Defunct American motor vehicle manufacturer

The Plass was an American vehicle manufactured in 1895 by Reuben H. Plass.

==Background==
Reuben Hopkins Plass was born in Hudson, New York around the year 1840. At the beginning of the Civil War on 26 April 1861, he was a Lieutenant in Company A of the 7th New York Volunteer Infantry Regiment. After serving for a few months, on 3 June, he returned to work for his father, John T. Plass, during the war making cannon and gun blocks. He claimed to have built his first car in the 1860s. He held patents from 1869 for a velocipede and 1874 for a gas governor. After the war, Plass and his father manufactured bandsaws. Between 1893 and 1895, Plass unsuccessfully sought appointment as a Consul-General to Cuba.

In 1897, Plass invented a luminous lifeline for night use in sea rescues. By January 1899, Plass was bankrupt. In June, he was present at the forming of the Automobile Club of America.

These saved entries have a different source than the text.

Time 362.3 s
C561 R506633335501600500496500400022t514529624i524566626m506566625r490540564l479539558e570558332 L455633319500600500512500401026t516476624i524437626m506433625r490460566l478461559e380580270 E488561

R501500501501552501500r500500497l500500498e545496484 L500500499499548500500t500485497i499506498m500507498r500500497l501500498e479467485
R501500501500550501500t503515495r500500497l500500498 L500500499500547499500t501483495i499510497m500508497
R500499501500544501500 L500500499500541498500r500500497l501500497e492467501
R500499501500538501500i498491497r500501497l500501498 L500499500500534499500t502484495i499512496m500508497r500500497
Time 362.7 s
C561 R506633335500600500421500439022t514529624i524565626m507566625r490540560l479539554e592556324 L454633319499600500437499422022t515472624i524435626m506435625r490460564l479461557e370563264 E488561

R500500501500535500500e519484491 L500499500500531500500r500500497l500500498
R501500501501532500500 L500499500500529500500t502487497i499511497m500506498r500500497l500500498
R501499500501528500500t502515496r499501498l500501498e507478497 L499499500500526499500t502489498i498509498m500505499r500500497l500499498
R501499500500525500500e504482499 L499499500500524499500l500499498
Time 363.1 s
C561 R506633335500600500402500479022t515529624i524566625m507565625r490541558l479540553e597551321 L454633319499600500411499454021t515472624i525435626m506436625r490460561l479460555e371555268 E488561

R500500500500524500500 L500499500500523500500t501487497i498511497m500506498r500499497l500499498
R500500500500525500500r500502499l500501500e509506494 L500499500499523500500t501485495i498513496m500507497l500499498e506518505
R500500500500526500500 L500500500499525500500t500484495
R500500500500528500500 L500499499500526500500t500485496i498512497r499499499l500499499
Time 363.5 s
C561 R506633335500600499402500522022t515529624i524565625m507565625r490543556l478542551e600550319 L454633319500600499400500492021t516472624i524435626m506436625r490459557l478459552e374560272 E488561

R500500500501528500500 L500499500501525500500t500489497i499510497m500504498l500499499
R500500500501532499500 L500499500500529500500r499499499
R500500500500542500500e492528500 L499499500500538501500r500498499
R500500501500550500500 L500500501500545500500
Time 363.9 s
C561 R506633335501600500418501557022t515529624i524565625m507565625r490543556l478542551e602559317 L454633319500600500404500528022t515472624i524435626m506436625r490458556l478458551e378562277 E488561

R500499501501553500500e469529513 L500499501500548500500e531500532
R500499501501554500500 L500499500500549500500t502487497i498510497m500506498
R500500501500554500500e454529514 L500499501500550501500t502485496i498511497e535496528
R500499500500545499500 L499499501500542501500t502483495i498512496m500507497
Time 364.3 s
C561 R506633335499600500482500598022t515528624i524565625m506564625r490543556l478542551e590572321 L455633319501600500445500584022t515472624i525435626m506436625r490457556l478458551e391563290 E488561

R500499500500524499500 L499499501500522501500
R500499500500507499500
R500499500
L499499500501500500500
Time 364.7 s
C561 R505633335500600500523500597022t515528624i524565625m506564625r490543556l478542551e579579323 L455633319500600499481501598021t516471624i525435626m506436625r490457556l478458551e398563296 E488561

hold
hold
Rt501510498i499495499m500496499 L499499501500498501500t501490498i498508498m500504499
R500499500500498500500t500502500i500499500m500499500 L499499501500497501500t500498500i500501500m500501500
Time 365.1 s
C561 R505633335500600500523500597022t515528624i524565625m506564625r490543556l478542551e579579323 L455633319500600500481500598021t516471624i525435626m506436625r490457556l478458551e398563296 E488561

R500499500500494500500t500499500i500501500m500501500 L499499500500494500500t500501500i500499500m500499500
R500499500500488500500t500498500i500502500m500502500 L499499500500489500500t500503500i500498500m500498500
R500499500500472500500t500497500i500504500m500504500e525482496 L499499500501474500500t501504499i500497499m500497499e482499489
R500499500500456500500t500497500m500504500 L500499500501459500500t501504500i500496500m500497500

Plass fell ill in 1904 and died from this illness on August 27, 1907 in Kings County, New York at the age of 67. His wife, Isabella Caroline James, survived him.

==Vehicle and designs==
The Plass patent was for a rear-engined phaeton with an L-shaped tiller designed to be steered by either hand or foot. In 1895 Plass designed and patented a self-propelled sleigh with centre wheels and runners at the front and rear, an idea reasonably similar to the concept of modern snowmobiles. In 1899 he patented a single seat dog-cart design with a mid engine.